NEW YORK (AP) - New York Giants wide receiver Plaxico Burress, apparently unsatisfied with the results of metaphorically shooting himself in the foot, actually shot himself in the leg with a gun hidden in his pants pocket Friday at a Manhattan nightclub.
Burress, who in February caught the winning touchdown in the Giants' Super Bowl XLII victory and subsequently signed a 5-year, $35 million contract, has since those events systematically attempted to sabotage his career with insubordinate behavior. "I had it all," said Burress upon his release from the hospital on Saturday. "I won the Super Bowl and signed a rich new contract. I couldn't wait to lose it all just as quickly. I wanted to follow the path of my heroes and use my newfound financial security to ruin my career with selfish, criminal behavior sure to disappoint my employers, anger my fans, and break the trust of my teammates. The Giants just wouldn't cooperate by disciplining me severely enough to make even someone as careless as me pay attention ."

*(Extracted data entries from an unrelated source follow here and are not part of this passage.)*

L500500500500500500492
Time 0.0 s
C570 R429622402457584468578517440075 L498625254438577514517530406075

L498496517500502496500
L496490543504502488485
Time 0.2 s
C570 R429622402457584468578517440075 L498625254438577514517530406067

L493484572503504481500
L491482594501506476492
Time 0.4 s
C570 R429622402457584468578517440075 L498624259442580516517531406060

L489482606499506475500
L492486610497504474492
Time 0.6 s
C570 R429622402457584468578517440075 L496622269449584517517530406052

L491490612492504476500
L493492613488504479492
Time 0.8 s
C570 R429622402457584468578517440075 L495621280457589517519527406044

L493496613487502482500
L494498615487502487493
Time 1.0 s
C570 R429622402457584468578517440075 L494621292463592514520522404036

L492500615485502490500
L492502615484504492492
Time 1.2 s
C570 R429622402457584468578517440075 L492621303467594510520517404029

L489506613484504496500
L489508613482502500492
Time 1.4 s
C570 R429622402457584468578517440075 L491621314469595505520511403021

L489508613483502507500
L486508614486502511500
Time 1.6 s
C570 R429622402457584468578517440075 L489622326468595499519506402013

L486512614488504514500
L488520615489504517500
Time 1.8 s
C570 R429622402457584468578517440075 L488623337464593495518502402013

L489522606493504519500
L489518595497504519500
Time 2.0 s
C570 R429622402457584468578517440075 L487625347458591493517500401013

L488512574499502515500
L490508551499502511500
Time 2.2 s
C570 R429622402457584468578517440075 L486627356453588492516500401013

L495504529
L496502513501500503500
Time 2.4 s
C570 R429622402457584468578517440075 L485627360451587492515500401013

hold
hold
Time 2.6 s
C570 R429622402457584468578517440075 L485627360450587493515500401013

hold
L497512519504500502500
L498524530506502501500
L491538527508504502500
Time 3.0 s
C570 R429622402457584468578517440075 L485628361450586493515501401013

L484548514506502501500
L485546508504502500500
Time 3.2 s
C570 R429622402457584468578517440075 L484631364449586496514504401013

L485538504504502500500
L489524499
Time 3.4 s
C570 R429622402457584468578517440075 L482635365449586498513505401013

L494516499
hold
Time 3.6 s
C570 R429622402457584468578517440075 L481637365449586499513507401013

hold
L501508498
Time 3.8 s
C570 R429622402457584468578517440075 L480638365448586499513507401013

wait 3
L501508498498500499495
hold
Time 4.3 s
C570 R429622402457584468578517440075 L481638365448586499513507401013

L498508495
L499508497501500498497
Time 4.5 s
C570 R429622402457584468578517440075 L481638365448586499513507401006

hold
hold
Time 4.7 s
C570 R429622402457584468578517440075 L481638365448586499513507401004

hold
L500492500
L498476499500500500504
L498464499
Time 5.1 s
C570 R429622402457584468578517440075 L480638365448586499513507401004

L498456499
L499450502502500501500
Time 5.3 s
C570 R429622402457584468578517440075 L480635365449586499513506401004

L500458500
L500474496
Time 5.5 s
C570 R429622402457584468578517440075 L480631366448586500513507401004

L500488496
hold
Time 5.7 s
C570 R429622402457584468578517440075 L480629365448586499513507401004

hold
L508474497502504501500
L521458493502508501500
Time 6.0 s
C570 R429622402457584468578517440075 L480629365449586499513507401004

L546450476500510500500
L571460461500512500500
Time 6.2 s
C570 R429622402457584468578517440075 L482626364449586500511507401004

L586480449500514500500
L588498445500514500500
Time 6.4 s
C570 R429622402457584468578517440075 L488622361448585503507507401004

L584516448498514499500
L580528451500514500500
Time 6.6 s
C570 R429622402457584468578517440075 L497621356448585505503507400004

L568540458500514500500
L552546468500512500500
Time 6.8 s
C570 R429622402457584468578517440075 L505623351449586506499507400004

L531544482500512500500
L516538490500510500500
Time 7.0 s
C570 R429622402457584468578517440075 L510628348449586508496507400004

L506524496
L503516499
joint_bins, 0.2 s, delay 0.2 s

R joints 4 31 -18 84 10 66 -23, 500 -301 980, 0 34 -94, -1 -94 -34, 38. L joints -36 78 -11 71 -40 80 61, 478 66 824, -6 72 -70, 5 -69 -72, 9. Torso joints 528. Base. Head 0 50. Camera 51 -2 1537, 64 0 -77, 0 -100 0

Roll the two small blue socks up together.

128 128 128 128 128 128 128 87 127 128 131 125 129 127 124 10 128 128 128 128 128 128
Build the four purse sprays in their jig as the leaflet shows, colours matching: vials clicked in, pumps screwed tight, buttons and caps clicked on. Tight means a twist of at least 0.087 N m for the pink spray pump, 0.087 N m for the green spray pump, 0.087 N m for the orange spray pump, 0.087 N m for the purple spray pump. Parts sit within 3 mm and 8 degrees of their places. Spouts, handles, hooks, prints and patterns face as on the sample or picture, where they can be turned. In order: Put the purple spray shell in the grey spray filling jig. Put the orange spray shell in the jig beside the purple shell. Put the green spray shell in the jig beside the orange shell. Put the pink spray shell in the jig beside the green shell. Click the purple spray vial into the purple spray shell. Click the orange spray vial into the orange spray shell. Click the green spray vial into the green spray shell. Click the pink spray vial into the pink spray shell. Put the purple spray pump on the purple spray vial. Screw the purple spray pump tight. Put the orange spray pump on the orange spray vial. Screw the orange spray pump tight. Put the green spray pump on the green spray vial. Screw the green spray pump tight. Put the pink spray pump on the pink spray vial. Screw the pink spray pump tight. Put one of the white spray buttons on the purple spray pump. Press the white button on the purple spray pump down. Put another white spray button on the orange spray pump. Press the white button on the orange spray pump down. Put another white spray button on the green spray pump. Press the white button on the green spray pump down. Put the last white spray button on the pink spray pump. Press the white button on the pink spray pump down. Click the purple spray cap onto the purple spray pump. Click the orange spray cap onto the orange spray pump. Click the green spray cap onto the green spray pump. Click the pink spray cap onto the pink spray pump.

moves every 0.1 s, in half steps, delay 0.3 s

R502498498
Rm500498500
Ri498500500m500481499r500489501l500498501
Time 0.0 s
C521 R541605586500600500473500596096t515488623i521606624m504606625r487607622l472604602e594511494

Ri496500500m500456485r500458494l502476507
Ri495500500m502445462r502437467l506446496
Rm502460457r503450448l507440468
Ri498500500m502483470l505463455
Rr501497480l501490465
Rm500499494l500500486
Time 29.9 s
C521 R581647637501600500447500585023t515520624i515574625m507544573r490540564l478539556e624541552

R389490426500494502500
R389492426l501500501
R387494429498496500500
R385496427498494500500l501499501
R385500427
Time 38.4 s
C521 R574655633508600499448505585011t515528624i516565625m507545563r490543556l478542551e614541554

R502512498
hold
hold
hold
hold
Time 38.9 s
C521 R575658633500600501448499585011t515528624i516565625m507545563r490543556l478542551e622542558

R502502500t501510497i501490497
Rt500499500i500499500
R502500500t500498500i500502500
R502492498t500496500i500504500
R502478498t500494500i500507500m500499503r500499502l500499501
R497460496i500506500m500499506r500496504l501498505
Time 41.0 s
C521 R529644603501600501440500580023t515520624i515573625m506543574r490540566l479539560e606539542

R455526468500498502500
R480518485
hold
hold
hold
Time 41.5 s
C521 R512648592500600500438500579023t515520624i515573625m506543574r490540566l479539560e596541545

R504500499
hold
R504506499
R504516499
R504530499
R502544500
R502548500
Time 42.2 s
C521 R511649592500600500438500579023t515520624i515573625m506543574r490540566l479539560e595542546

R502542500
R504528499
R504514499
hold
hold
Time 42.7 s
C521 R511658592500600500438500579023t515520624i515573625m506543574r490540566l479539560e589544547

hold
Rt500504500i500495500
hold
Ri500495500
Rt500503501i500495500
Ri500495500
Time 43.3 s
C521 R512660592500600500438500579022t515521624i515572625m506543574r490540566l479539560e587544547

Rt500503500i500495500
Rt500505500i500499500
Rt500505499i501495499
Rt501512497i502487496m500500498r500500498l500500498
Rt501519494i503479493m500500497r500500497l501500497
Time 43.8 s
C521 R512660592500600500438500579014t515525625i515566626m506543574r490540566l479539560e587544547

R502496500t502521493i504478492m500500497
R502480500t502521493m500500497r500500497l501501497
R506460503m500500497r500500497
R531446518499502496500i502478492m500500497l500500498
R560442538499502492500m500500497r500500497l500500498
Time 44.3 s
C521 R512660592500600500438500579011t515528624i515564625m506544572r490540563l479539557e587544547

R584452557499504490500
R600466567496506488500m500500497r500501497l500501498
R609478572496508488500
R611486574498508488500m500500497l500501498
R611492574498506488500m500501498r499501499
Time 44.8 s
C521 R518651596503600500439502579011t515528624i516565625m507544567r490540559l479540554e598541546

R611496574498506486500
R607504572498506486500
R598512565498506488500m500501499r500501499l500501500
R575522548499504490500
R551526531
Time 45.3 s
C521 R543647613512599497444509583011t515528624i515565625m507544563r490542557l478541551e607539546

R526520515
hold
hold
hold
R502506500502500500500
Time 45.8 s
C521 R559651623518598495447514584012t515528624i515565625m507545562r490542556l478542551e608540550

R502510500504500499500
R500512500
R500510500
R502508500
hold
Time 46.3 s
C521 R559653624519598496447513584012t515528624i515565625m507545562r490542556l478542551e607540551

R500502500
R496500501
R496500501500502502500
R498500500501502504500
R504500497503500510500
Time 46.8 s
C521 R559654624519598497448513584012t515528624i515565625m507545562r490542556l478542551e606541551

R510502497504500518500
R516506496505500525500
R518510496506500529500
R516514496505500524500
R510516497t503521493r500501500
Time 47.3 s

Burress did make a genuine effort to sabotage himself. In September, he was suspended one game and fined $117,000 for missing an entire day of meetings and practice without notice to drop his son off at school. In October, he was fined $45,000 by the NFL for verbally abusing a game official. And recently he was benched for skipping a treatment session for his eternally sore hamstring. Burress has extended his effort to the field, as well. In addition to missing a great deal of playing time because of the balky hamstring, he has dropped several catchable passes and has become a smaller part of the Giants' offense as the year progresses.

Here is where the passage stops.